The fact is, accuracy is important. We all know that there was a famine in Ireland in the 19th century. Historians argue about whether or not this was genocide. To my mind, the English establishment was to blame for the huge loss of life, whichever way you look at it. We don’t need to invent anything. But let’s just suppose that some lonely looney-tune in a dank apartment in Boston or London or Dublin decides that the truth about the famine was a far more hands-on thing. Suppose he claims that Queen Victoria and Trevelyan and Russell and lots of other English aristocrats caused the famine by floating over the West in hot air balloons throwing poison onto the fields and cackling hysterically at their own racist wickedness. A thousand dumbasses will immediately ignore that fact that this isn’t physically possible, that there is plenty of evidence of the virus that caused the blight, or that there is no record of all these upper-class English people going on a prolonged holiday at the time and they will accuse anyone who doubts the veracity of this claim of being soft, and pro-English, and self-hating Irishmen and traitors to the national cause and blah blah blah yada yada yada …

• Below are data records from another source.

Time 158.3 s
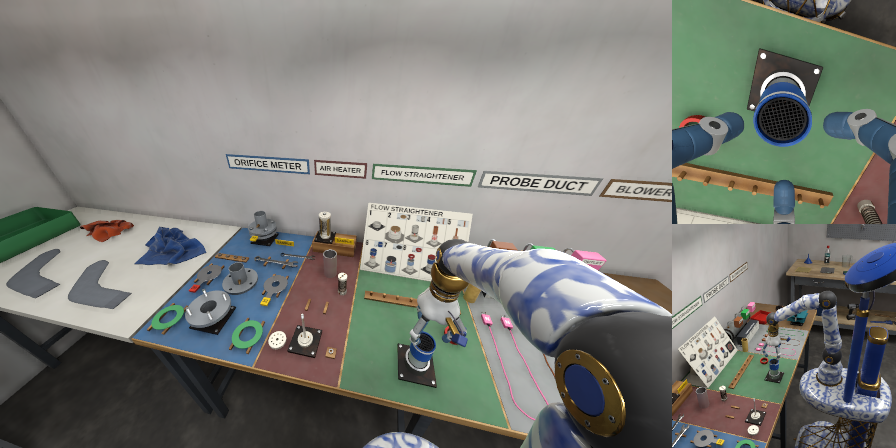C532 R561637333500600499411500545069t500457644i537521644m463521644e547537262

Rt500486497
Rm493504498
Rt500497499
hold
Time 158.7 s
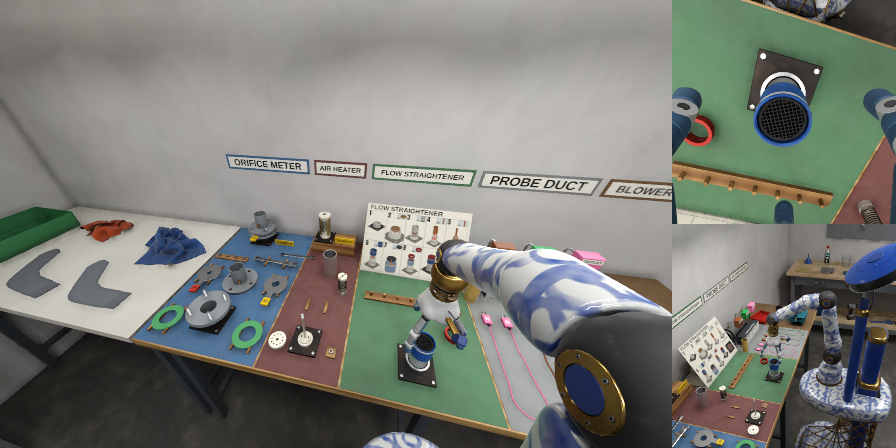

The fact is, I want historians to uncover the truth and tell it like it is, with all its contradictions and uncertainties. If you want a nice pantomime version of history with pantomime heroes and villains, then that’s up to you. But I personally don’t want anyone turning the tragic history of my people into a fucking cartoon, least of all when their motives have more to do with the Aryan Brotherhood than the Fenian Brotherhood.

Anyway, I’ve said what I wanted to say. Don’t bother replying, Mark. I’ve wasted enough time on this stupidity. If you want anything clarified, you can read it again.